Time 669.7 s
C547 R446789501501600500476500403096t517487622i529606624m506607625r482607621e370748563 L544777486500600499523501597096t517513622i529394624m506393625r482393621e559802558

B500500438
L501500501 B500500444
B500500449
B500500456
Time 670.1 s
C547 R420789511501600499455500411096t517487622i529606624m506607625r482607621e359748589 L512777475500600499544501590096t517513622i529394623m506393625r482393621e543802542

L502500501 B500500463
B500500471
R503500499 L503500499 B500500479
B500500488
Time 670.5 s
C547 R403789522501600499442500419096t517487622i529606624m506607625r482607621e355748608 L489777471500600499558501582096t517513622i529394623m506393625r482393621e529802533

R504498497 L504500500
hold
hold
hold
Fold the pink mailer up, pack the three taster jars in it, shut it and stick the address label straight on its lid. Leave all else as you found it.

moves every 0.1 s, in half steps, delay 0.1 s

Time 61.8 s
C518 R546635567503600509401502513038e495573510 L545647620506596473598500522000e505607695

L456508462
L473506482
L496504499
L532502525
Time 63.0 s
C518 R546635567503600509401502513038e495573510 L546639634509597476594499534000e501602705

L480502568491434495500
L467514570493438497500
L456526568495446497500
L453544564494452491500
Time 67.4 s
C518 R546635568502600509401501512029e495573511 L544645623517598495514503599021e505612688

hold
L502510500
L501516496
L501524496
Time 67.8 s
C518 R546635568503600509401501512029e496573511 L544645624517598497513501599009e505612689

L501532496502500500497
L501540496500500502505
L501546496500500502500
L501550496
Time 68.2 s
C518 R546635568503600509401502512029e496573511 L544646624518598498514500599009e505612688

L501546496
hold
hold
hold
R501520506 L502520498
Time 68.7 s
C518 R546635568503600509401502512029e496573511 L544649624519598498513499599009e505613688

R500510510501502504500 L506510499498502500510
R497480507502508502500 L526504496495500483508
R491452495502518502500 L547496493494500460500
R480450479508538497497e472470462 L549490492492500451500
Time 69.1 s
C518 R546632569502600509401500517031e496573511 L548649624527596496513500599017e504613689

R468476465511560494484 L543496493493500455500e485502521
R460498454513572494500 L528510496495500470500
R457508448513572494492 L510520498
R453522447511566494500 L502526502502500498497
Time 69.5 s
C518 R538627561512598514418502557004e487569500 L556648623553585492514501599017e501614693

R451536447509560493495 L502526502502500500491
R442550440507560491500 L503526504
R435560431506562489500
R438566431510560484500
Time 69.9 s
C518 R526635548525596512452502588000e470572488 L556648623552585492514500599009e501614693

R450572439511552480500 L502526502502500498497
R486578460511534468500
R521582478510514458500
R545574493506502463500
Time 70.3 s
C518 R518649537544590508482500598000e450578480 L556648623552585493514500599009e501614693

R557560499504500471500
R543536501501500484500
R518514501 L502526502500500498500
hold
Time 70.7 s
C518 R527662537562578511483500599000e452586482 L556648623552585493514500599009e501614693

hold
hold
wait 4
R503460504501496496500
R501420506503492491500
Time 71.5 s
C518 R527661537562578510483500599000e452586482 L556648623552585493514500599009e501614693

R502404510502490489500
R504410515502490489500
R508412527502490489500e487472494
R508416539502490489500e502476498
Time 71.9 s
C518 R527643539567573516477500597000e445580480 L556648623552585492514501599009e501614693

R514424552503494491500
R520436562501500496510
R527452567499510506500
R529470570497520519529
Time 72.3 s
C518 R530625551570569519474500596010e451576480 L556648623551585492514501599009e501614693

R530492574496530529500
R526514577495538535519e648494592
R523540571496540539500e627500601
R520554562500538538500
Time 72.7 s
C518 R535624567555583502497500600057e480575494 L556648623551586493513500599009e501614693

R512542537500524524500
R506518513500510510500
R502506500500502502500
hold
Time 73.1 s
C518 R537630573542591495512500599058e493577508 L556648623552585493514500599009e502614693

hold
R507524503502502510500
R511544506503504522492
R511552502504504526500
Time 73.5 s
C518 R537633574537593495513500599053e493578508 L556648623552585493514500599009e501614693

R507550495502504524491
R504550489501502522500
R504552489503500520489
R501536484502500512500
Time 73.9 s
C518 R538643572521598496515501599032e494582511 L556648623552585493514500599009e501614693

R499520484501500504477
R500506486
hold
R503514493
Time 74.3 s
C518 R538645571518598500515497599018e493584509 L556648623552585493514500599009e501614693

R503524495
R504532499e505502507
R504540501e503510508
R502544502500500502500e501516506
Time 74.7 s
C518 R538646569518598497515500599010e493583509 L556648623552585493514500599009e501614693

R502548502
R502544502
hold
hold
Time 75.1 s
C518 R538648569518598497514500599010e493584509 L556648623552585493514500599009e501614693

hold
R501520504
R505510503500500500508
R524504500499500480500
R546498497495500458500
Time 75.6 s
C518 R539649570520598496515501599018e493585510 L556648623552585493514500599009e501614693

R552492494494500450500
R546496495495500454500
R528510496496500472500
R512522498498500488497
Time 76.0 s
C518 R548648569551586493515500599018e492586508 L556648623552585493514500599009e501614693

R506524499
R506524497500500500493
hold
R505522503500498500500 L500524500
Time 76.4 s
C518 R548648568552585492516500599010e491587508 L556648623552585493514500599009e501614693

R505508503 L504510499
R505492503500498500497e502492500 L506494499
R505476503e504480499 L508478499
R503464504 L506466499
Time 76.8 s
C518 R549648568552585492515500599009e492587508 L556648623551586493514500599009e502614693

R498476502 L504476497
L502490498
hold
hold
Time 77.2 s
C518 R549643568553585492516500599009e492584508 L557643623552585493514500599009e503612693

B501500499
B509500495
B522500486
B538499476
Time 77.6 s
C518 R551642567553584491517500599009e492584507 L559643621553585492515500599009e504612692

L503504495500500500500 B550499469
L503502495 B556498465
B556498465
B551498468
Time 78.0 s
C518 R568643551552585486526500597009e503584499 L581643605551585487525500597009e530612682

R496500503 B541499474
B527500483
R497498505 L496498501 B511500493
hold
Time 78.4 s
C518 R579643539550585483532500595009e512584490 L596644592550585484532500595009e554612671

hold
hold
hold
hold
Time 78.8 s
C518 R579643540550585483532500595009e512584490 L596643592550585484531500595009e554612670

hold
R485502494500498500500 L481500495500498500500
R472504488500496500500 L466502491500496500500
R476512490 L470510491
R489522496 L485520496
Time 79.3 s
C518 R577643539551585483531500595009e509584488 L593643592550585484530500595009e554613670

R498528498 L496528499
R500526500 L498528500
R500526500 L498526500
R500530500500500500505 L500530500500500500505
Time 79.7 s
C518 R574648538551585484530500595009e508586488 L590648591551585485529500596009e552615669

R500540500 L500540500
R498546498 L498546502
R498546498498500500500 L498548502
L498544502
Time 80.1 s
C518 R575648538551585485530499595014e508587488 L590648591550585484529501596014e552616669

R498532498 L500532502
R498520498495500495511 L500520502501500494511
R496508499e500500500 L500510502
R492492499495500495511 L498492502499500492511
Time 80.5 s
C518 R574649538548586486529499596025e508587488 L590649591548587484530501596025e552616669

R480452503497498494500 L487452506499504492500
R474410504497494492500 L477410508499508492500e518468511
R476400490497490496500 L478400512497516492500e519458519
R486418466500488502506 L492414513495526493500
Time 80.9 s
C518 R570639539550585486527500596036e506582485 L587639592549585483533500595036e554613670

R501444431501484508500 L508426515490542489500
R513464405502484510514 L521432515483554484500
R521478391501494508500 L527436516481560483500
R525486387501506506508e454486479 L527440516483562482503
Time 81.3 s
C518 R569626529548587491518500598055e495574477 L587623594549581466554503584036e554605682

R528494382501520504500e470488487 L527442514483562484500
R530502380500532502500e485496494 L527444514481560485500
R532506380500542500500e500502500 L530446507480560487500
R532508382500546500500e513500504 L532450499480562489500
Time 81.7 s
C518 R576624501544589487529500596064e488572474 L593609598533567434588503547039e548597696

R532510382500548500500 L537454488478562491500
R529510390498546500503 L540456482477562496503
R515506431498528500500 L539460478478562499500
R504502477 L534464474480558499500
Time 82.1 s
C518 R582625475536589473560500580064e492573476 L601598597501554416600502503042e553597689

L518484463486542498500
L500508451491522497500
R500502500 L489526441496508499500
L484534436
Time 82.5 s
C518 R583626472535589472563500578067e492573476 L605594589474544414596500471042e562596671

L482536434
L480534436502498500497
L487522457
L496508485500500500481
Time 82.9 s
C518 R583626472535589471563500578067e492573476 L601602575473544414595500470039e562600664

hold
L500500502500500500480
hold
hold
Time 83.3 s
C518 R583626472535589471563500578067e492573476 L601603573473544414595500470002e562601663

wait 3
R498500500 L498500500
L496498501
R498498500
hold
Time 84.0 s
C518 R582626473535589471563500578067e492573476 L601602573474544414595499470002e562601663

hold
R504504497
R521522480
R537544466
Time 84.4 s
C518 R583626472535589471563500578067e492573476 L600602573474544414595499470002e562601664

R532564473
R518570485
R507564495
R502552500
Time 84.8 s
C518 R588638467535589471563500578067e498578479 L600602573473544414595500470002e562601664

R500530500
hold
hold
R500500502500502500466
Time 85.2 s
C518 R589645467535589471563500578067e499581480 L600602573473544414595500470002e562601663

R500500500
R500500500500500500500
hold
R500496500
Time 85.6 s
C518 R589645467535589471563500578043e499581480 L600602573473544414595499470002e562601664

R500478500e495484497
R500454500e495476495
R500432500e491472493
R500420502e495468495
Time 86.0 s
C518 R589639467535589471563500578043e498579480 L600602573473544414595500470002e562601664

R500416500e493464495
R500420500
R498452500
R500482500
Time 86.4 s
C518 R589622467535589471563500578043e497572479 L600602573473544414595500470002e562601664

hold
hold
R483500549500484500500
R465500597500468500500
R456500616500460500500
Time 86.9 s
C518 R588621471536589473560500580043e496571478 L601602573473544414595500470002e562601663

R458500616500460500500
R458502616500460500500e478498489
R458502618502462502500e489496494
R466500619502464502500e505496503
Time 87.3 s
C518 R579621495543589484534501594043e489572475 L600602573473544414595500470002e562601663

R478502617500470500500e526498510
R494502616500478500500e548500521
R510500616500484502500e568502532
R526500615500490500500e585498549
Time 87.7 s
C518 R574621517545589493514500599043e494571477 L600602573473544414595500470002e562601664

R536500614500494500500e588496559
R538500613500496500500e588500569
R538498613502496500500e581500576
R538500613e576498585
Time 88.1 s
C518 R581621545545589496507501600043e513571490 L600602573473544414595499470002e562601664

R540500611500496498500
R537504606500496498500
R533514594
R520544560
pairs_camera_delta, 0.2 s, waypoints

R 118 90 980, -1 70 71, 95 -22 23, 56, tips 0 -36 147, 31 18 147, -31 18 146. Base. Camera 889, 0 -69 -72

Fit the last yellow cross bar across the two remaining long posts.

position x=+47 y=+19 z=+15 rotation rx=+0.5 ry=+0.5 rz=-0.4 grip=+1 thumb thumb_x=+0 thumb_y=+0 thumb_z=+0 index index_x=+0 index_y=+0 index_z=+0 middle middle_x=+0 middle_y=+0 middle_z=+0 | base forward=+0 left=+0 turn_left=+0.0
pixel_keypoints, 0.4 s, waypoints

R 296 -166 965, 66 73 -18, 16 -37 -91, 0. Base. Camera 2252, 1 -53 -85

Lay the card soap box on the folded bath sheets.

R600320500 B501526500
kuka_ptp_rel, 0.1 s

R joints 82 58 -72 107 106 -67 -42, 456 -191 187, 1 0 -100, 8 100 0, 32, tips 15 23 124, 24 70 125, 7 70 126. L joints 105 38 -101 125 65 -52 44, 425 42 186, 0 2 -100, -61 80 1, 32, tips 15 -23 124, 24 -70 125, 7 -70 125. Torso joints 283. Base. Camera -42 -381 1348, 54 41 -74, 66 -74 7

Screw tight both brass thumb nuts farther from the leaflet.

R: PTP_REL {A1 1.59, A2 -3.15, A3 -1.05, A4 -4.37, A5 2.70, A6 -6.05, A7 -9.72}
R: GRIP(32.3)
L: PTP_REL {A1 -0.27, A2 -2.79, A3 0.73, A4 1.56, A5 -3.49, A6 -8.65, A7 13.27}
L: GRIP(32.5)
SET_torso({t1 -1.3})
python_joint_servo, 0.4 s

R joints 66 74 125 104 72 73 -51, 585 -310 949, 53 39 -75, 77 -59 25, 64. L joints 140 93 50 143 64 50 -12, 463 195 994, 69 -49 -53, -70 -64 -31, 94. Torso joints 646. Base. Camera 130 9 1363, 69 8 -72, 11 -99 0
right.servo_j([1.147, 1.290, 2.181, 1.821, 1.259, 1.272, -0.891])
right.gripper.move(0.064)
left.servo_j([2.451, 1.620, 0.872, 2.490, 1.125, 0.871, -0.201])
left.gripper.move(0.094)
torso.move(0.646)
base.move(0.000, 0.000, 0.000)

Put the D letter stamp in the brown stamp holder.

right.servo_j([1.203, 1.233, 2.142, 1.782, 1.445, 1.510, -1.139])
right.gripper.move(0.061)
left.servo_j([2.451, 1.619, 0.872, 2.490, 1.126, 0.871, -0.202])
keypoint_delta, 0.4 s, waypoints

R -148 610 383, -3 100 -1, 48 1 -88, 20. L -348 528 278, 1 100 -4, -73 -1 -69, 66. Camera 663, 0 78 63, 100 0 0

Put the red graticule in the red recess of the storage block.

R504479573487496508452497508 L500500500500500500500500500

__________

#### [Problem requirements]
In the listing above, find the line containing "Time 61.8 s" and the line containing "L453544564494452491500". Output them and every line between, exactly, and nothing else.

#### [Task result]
Time 61.8 s
C518 R546635567503600509401502513038e495573510 L545647620506596473598500522000e505607695

L456508462
L473506482
L496504499
L532502525
Time 63.0 s
C518 R546635567503600509401502513038e495573510 L546639634509597476594499534000e501602705

L480502568491434495500
L467514570493438497500
L456526568495446497500
L453544564494452491500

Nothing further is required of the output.